Checking a List for a Sequence

Question

I am wanting to check if a list has a specific sequence of elements. I have sorted the list which contains 7 elements, I now want to check of the first 4 are the same as each other and the last 3 are the same as each other.

For what I want to achieve to be True the list would be like this:

list = ['1','1','1','1','2','2','2'] 

I hope this makes what I want to achieve clearer.

Answer 1

You can slice a list. Take the first four elements:

>>> L = ['1','1','1','1','2','2','2'] 
>>> L[:4]
['1', '1', '1', '1']

and the last three:

>>> L[-3:]
['2', '2', '2']

A set does not allow duplicates.

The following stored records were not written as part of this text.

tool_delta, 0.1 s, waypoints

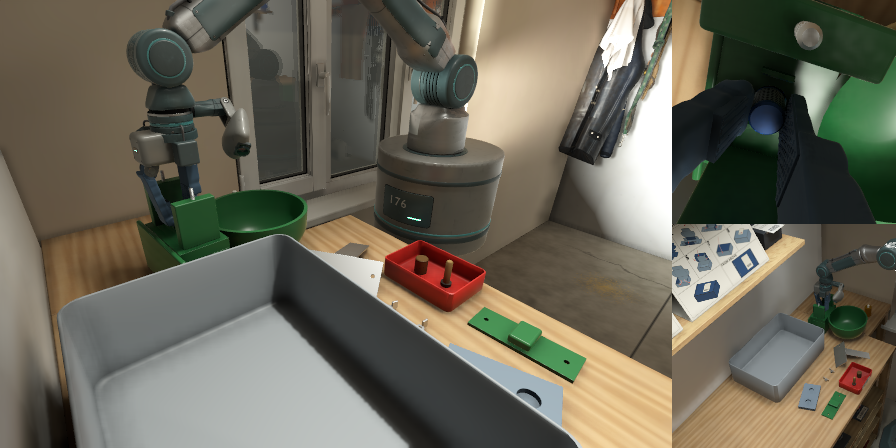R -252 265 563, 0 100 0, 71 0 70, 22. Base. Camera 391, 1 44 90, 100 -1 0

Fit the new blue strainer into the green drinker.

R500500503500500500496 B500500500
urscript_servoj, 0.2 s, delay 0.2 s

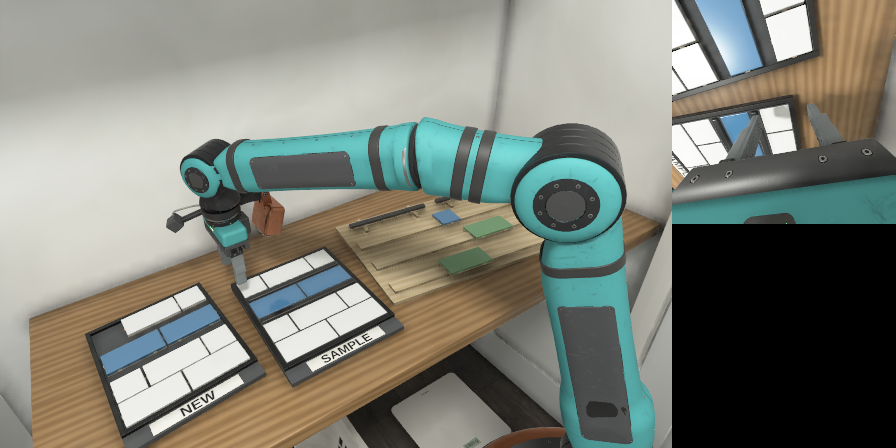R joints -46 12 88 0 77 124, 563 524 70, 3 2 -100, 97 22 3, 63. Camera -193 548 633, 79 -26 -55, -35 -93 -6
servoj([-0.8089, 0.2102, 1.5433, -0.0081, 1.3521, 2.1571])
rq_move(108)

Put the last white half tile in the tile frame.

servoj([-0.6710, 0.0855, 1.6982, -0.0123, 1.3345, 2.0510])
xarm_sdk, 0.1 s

Therefore:

 >>> set(L[:4])
 {1}

That means if he length of this set is 1, all elements in the sliced list are the same.

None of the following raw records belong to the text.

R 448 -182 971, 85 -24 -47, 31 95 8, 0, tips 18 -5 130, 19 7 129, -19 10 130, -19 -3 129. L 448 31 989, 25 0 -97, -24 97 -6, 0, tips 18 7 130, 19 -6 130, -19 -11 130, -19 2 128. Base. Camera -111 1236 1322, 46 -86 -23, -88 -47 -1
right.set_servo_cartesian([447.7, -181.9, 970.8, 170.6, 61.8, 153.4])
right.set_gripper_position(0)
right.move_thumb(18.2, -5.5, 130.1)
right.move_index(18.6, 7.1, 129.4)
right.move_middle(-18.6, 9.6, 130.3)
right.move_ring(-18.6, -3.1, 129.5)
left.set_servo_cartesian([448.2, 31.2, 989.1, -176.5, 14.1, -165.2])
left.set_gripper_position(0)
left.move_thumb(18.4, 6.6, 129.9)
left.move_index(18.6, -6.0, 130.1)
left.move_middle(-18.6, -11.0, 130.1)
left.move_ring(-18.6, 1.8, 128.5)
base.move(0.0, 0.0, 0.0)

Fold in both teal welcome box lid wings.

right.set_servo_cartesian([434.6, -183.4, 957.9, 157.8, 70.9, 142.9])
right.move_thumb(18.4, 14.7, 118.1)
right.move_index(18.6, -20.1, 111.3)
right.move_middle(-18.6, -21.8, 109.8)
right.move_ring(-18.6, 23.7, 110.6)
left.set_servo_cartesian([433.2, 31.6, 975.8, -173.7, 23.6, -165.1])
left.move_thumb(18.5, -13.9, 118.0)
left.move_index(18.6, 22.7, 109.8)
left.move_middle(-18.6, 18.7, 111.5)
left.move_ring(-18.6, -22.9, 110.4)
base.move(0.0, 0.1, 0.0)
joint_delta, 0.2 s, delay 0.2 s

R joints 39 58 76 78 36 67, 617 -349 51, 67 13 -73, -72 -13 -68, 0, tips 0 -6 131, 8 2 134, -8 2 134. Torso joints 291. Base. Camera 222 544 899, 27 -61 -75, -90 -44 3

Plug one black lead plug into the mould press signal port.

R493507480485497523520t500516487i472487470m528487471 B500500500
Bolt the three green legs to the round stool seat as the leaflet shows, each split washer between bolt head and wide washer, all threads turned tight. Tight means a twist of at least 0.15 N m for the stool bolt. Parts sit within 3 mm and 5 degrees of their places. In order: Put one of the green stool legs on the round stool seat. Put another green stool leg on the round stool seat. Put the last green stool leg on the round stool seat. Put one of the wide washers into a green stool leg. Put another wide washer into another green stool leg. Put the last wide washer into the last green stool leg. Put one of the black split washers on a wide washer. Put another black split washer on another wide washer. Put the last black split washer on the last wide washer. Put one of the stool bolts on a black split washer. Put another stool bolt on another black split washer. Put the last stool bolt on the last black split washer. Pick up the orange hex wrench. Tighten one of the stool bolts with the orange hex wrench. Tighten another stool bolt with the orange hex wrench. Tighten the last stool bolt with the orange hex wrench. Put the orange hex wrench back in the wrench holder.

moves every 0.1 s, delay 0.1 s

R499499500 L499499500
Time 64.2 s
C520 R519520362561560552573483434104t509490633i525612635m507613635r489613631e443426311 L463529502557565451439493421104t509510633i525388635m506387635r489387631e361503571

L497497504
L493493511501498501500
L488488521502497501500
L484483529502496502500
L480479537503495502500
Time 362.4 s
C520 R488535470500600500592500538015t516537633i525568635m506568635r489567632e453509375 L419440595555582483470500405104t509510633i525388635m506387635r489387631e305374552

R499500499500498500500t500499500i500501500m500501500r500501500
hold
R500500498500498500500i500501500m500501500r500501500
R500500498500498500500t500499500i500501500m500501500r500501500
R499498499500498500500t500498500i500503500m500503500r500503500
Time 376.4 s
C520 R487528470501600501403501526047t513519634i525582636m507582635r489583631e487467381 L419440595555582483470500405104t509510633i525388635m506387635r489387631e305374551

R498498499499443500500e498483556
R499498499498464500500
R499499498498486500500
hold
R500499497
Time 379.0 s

Putting this all together:

>>> len(set(L[:4])) == 1 and len(set(L[-3:])) == 1
True

shows you that your condition is met.

Answer 2

This should work, just pass each of your sublists into the function:

def all_same(items):
    return all(x == items[0] for x in items)

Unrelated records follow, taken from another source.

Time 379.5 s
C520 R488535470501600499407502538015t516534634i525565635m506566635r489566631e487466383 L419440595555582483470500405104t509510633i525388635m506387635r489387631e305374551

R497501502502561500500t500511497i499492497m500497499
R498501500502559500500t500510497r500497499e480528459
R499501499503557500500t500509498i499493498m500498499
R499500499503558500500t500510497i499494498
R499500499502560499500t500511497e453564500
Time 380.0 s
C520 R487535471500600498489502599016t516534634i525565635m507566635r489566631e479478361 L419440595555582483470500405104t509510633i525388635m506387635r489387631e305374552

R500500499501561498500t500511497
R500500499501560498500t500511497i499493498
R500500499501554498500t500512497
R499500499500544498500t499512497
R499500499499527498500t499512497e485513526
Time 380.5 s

The above was from the following post: Python: determine if all items of a list are the same item

Answer 3

If you want to check if list contains 3 items of one element, and 4 items of another, you can omit sorting by using collections.Counter:

content = Counter(['1', '2', '2', '1', '1', '2', '1']).most_common()
print(content) # => [('1', 4), ('2', 3)]

if len(content) == 2 and content[0][1] == 4 and content[1][1] == 3 or
   len(content) == 1 and content[0][1] == 7:
    pass # Your list have desired structure